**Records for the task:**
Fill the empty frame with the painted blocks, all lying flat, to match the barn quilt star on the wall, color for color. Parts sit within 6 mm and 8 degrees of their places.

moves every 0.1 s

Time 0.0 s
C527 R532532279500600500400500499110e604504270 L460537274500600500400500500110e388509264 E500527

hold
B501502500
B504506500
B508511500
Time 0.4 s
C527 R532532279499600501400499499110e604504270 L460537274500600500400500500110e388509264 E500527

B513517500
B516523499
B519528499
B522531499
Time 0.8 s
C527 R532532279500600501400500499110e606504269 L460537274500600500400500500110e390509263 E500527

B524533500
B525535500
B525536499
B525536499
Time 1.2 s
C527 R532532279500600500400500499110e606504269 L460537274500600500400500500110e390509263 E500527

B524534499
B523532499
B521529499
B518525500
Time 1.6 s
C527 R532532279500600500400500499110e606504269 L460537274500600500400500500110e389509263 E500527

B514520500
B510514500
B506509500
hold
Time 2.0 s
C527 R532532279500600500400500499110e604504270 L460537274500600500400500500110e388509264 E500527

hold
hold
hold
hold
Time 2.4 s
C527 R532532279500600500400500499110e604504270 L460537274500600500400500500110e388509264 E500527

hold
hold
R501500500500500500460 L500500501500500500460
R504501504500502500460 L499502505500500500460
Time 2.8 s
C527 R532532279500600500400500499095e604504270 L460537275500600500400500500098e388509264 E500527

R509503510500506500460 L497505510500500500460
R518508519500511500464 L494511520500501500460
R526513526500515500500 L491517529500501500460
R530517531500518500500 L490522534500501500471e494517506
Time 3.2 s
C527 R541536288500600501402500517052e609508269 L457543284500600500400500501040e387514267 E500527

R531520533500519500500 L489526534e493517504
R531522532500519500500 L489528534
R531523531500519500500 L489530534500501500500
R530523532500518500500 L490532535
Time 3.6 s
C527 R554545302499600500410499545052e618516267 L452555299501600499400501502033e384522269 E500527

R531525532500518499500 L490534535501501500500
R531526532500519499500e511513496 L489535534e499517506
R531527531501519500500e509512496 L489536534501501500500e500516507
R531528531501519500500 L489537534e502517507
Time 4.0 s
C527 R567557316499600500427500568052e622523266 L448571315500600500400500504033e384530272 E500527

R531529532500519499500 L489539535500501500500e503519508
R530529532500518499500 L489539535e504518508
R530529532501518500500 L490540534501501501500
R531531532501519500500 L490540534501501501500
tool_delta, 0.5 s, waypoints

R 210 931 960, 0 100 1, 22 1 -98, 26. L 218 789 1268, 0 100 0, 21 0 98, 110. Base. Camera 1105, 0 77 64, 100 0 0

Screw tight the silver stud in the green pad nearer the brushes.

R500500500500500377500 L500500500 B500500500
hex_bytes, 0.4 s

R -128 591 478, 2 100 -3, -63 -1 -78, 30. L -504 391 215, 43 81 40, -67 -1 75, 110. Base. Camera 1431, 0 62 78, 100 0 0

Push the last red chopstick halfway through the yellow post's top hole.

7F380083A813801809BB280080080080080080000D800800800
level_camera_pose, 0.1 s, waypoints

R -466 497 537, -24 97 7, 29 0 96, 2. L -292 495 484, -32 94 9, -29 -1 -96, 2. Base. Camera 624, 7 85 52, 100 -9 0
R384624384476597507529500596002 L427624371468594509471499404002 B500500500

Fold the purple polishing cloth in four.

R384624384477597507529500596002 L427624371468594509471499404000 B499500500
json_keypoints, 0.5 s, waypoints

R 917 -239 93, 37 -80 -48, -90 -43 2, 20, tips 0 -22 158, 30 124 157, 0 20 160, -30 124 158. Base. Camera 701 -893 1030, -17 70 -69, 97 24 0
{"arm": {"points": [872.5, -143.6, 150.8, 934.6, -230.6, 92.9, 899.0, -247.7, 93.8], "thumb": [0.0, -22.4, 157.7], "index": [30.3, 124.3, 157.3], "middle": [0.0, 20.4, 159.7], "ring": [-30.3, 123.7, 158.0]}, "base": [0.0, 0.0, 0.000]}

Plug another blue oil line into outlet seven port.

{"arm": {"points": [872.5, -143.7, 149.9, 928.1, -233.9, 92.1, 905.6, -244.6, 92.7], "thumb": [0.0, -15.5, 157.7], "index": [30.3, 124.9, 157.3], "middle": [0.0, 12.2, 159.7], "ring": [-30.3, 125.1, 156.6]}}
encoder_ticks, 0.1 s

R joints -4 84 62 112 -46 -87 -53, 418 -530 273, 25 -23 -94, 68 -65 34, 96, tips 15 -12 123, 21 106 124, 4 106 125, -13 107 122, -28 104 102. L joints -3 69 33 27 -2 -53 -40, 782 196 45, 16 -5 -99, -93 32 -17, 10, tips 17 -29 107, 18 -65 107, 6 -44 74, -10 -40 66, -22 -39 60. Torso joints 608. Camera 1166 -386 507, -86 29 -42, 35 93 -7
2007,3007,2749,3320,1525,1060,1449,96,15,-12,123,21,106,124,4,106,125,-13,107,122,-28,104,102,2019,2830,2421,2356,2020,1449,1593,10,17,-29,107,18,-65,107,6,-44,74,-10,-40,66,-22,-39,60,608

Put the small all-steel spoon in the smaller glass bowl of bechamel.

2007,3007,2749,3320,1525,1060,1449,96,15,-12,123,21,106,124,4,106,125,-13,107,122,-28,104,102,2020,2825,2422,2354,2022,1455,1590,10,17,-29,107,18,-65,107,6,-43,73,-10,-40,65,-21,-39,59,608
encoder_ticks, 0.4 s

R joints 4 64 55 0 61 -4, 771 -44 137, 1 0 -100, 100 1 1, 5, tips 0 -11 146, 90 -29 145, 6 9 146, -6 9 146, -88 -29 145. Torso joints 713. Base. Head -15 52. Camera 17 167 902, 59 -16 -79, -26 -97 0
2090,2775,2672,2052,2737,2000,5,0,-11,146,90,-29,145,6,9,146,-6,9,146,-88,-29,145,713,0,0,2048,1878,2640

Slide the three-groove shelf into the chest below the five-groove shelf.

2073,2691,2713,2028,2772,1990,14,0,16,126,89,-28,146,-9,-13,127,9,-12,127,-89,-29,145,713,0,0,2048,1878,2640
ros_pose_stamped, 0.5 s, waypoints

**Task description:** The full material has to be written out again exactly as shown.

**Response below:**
Fill the empty frame with the painted blocks, all lying flat, to match the barn quilt star on the wall, color for color. Parts sit within 6 mm and 8 degrees of their places.

moves every 0.1 s

Time 0.0 s
C527 R532532279500600500400500499110e604504270 L460537274500600500400500500110e388509264 E500527

hold
B501502500
B504506500
B508511500
Time 0.4 s
C527 R532532279499600501400499499110e604504270 L460537274500600500400500500110e388509264 E500527

B513517500
B516523499
B519528499
B522531499
Time 0.8 s
C527 R532532279500600501400500499110e606504269 L460537274500600500400500500110e390509263 E500527

B524533500
B525535500
B525536499
B525536499
Time 1.2 s
C527 R532532279500600500400500499110e606504269 L460537274500600500400500500110e390509263 E500527

B524534499
B523532499
B521529499
B518525500
Time 1.6 s
C527 R532532279500600500400500499110e606504269 L460537274500600500400500500110e389509263 E500527

B514520500
B510514500
B506509500
hold
Time 2.0 s
C527 R532532279500600500400500499110e604504270 L460537274500600500400500500110e388509264 E500527

hold
hold
hold
hold
Time 2.4 s
C527 R532532279500600500400500499110e604504270 L460537274500600500400500500110e388509264 E500527

hold
hold
R501500500500500500460 L500500501500500500460
R504501504500502500460 L499502505500500500460
Time 2.8 s
C527 R532532279500600500400500499095e604504270 L460537275500600500400500500098e388509264 E500527

R509503510500506500460 L497505510500500500460
R518508519500511500464 L494511520500501500460
R526513526500515500500 L491517529500501500460
R530517531500518500500 L490522534500501500471e494517506
Time 3.2 s
C527 R541536288500600501402500517052e609508269 L457543284500600500400500501040e387514267 E500527

R531520533500519500500 L489526534e493517504
R531522532500519500500 L489528534
R531523531500519500500 L489530534500501500500
R530523532500518500500 L490532535
Time 3.6 s
C527 R554545302499600500410499545052e618516267 L452555299501600499400501502033e384522269 E500527

R531525532500518499500 L490534535501501500500
R531526532500519499500e511513496 L489535534e499517506
R531527531501519500500e509512496 L489536534501501500500e500516507
R531528531501519500500 L489537534e502517507
Time 4.0 s
C527 R567557316499600500427500568052e622523266 L448571315500600500400500504033e384530272 E500527

R531529532500519499500 L489539535500501500500e503519508
R530529532500518499500 L489539535e504518508
R530529532501518500500 L490540534501501501500
R531531532501519500500 L490540534501501501500
tool_delta, 0.5 s, waypoints

R 210 931 960, 0 100 1, 22 1 -98, 26. L 218 789 1268, 0 100 0, 21 0 98, 110. Base. Camera 1105, 0 77 64, 100 0 0

Screw tight the silver stud in the green pad nearer the brushes.

R500500500500500377500 L500500500 B500500500
hex_bytes, 0.4 s

R -128 591 478, 2 100 -3, -63 -1 -78, 30. L -504 391 215, 43 81 40, -67 -1 75, 110. Base. Camera 1431, 0 62 78, 100 0 0

Push the last red chopstick halfway through the yellow post's top hole.

7F380083A813801809BB280080080080080080000D800800800
level_camera_pose, 0.1 s, waypoints

R -466 497 537, -24 97 7, 29 0 96, 2. L -292 495 484, -32 94 9, -29 -1 -96, 2. Base. Camera 624, 7 85 52, 100 -9 0
R384624384476597507529500596002 L427624371468594509471499404002 B500500500

Fold the purple polishing cloth in four.

R384624384477597507529500596002 L427624371468594509471499404000 B499500500
json_keypoints, 0.5 s, waypoints

R 917 -239 93, 37 -80 -48, -90 -43 2, 20, tips 0 -22 158, 30 124 157, 0 20 160, -30 124 158. Base. Camera 701 -893 1030, -17 70 -69, 97 24 0
{"arm": {"points": [872.5, -143.6, 150.8, 934.6, -230.6, 92.9, 899.0, -247.7, 93.8], "thumb": [0.0, -22.4, 157.7], "index": [30.3, 124.3, 157.3], "middle": [0.0, 20.4, 159.7], "ring": [-30.3, 123.7, 158.0]}, "base": [0.0, 0.0, 0.000]}

Plug another blue oil line into outlet seven port.

{"arm": {"points": [872.5, -143.7, 149.9, 928.1, -233.9, 92.1, 905.6, -244.6, 92.7], "thumb": [0.0, -15.5, 157.7], "index": [30.3, 124.9, 157.3], "middle": [0.0, 12.2, 159.7], "ring": [-30.3, 125.1, 156.6]}}
encoder_ticks, 0.1 s

R joints -4 84 62 112 -46 -87 -53, 418 -530 273, 25 -23 -94, 68 -65 34, 96, tips 15 -12 123, 21 106 124, 4 106 125, -13 107 122, -28 104 102. L joints -3 69 33 27 -2 -53 -40, 782 196 45, 16 -5 -99, -93 32 -17, 10, tips 17 -29 107, 18 -65 107, 6 -44 74, -10 -40 66, -22 -39 60. Torso joints 608. Camera 1166 -386 507, -86 29 -42, 35 93 -7
2007,3007,2749,3320,1525,1060,1449,96,15,-12,123,21,106,124,4,106,125,-13,107,122,-28,104,102,2019,2830,2421,2356,2020,1449,1593,10,17,-29,107,18,-65,107,6,-44,74,-10,-40,66,-22,-39,60,608

Put the small all-steel spoon in the smaller glass bowl of bechamel.

2007,3007,2749,3320,1525,1060,1449,96,15,-12,123,21,106,124,4,106,125,-13,107,122,-28,104,102,2020,2825,2422,2354,2022,1455,1590,10,17,-29,107,18,-65,107,6,-43,73,-10,-40,65,-21,-39,59,608
encoder_ticks, 0.4 s

R joints 4 64 55 0 61 -4, 771 -44 137, 1 0 -100, 100 1 1, 5, tips 0 -11 146, 90 -29 145, 6 9 146, -6 9 146, -88 -29 145. Torso joints 713. Base. Head -15 52. Camera 17 167 902, 59 -16 -79, -26 -97 0
2090,2775,2672,2052,2737,2000,5,0,-11,146,90,-29,145,6,9,146,-6,9,146,-88,-29,145,713,0,0,2048,1878,2640

Slide the three-groove shelf into the chest below the five-groove shelf.

2073,2691,2713,2028,2772,1990,14,0,16,126,89,-28,146,-9,-13,127,9,-12,127,-89,-29,145,713,0,0,2048,1878,2640
ros_pose_stamped, 0.5 s, waypoints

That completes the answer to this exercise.